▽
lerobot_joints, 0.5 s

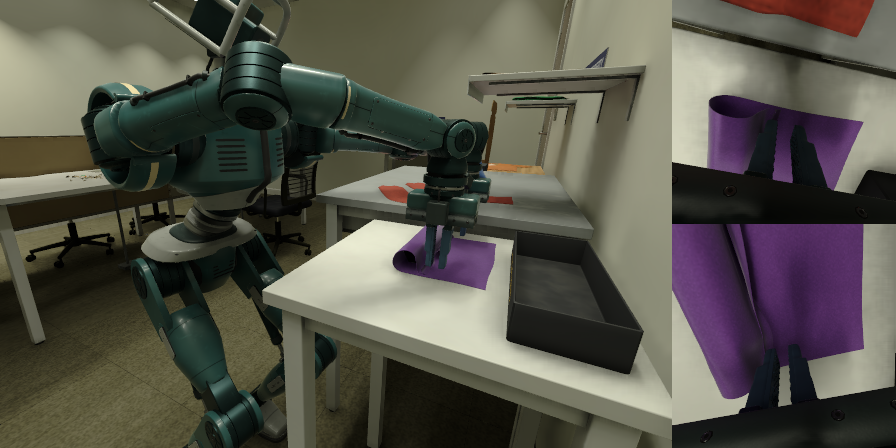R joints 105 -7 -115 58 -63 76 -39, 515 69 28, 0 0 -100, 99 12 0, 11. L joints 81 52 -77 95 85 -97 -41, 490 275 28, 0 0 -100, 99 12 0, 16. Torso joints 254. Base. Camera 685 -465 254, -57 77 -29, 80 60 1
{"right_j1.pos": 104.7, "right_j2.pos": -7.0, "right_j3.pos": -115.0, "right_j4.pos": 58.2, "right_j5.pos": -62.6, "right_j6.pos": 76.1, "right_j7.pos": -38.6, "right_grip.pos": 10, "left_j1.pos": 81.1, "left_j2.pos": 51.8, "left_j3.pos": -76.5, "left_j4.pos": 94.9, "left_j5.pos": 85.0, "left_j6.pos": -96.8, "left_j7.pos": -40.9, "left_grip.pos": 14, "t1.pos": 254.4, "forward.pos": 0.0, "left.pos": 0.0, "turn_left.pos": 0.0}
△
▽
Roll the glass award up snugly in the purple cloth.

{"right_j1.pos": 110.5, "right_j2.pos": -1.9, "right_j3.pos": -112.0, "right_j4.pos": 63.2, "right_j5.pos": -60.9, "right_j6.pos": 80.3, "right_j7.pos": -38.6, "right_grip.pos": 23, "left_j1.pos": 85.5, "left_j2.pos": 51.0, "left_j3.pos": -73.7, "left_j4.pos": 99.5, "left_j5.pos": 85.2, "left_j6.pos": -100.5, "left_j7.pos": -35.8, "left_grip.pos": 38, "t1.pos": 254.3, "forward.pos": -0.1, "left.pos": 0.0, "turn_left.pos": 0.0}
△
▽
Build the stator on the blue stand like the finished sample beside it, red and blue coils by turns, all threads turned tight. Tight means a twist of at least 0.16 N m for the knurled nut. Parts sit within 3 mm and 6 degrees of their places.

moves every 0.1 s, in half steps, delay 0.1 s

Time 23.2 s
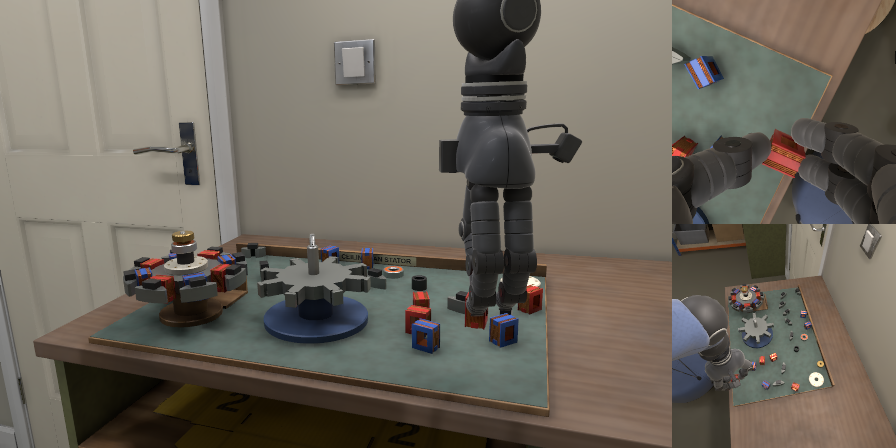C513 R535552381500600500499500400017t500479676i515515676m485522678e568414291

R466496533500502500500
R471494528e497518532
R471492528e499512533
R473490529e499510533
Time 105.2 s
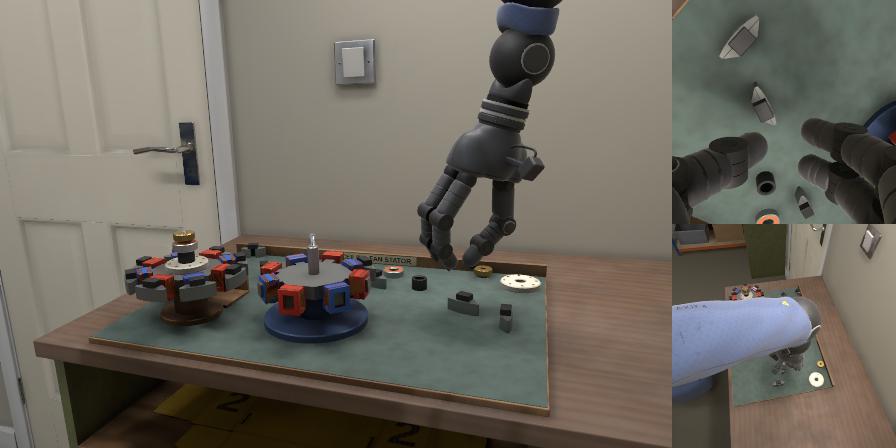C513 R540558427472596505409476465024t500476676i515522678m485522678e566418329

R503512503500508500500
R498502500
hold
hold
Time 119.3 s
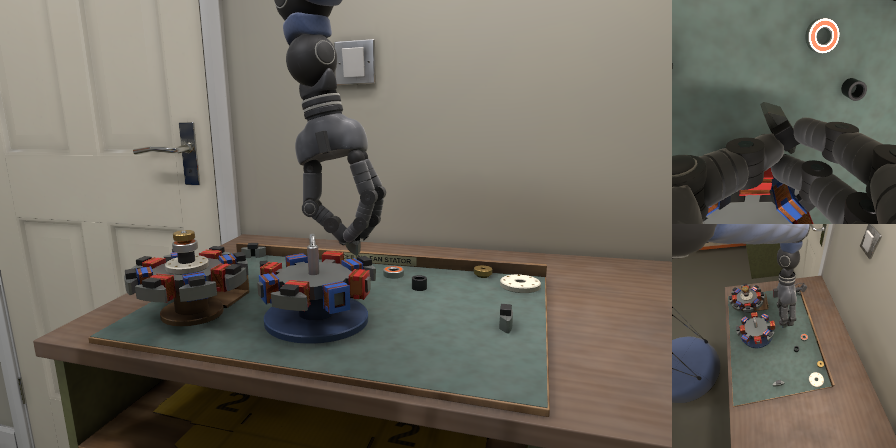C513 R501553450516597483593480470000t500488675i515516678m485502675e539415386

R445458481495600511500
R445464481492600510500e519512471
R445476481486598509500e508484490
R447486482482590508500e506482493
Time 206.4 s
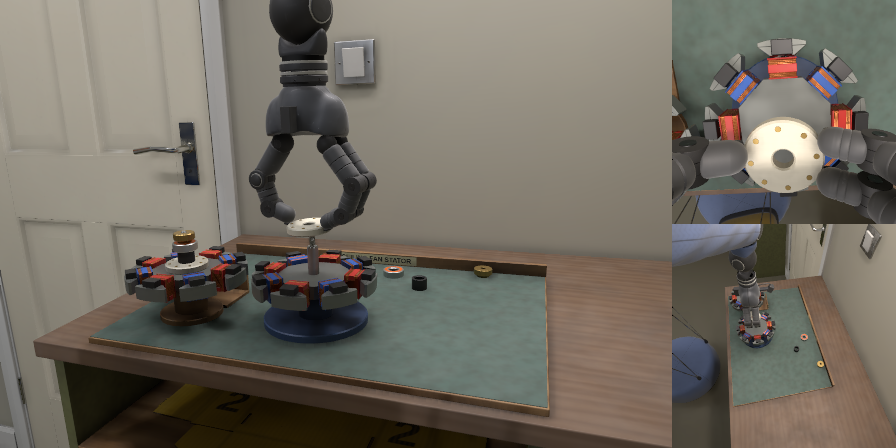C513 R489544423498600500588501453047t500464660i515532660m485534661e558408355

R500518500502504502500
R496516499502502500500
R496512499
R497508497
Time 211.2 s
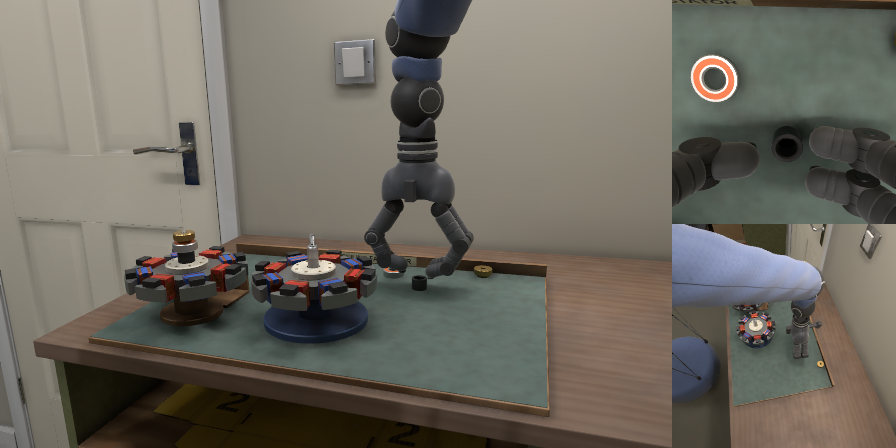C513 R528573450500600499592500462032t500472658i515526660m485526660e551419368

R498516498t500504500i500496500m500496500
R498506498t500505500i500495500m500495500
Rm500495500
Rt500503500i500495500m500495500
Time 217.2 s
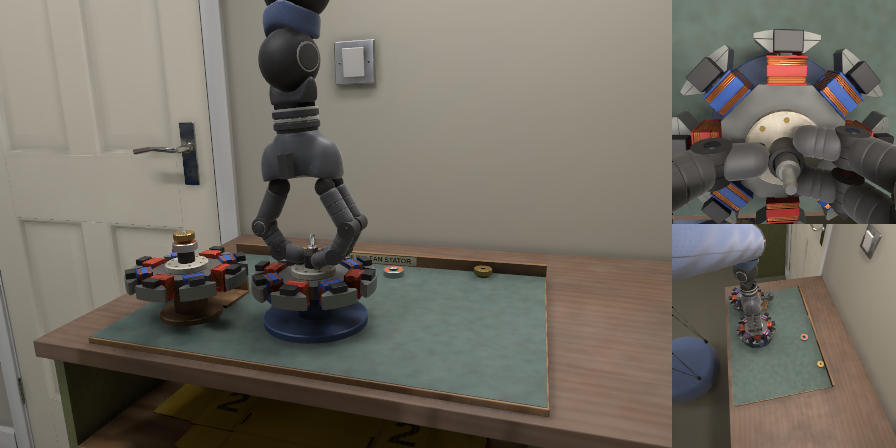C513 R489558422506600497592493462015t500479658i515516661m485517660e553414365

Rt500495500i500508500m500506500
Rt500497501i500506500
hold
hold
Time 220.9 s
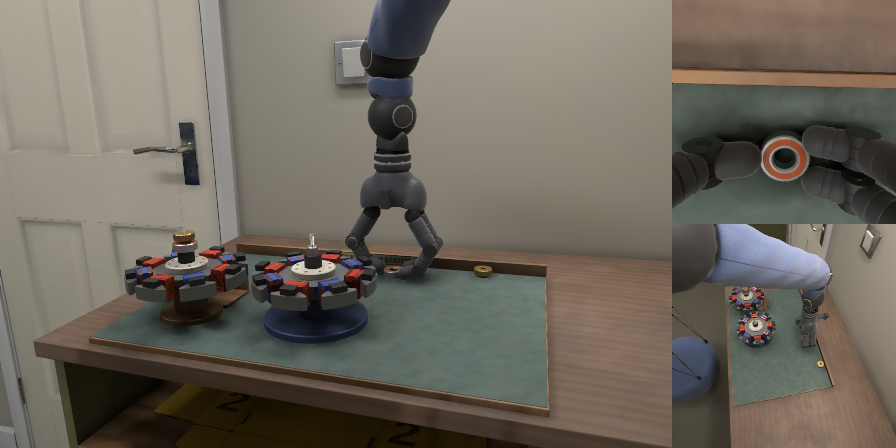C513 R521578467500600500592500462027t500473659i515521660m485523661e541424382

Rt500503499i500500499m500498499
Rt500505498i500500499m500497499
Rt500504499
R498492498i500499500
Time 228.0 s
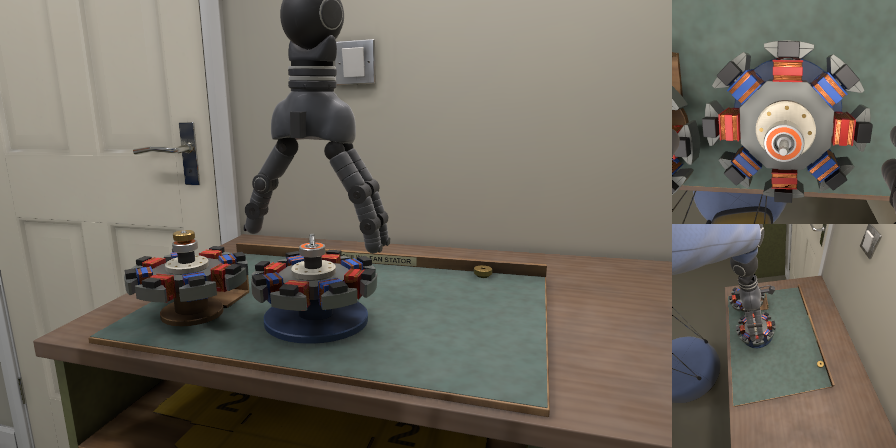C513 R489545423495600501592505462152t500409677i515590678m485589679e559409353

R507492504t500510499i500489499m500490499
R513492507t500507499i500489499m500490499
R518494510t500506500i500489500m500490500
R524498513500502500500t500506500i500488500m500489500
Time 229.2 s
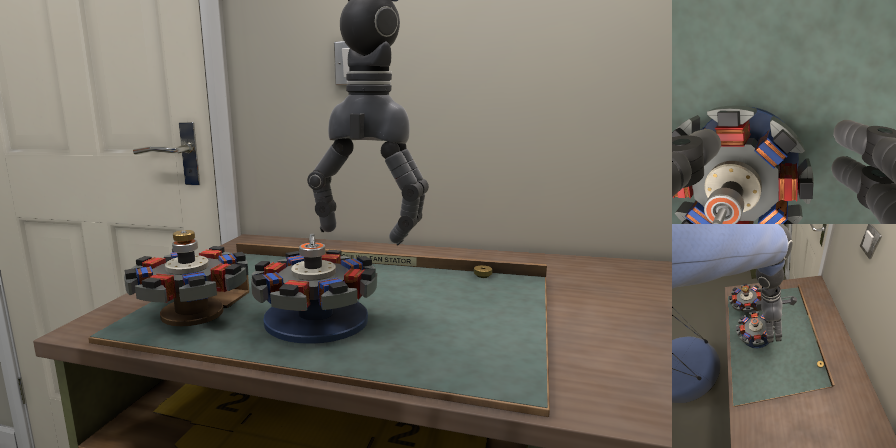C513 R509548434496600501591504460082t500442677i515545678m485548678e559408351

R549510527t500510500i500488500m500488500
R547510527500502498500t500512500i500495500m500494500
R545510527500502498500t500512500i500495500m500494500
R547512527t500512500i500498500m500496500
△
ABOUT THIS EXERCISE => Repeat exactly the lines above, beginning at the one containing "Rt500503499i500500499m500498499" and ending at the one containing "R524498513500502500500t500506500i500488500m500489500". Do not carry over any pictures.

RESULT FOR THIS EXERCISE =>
Rt500503499i500500499m500498499
Rt500505498i500500499m500497499
Rt500504499
R498492498i500499500
Time 228.0 s
C513 R489545423495600501592505462152t500409677i515590678m485589679e559409353

R507492504t500510499i500489499m500490499
R513492507t500507499i500489499m500490499
R518494510t500506500i500489500m500490500
R524498513500502500500t500506500i500488500m500489500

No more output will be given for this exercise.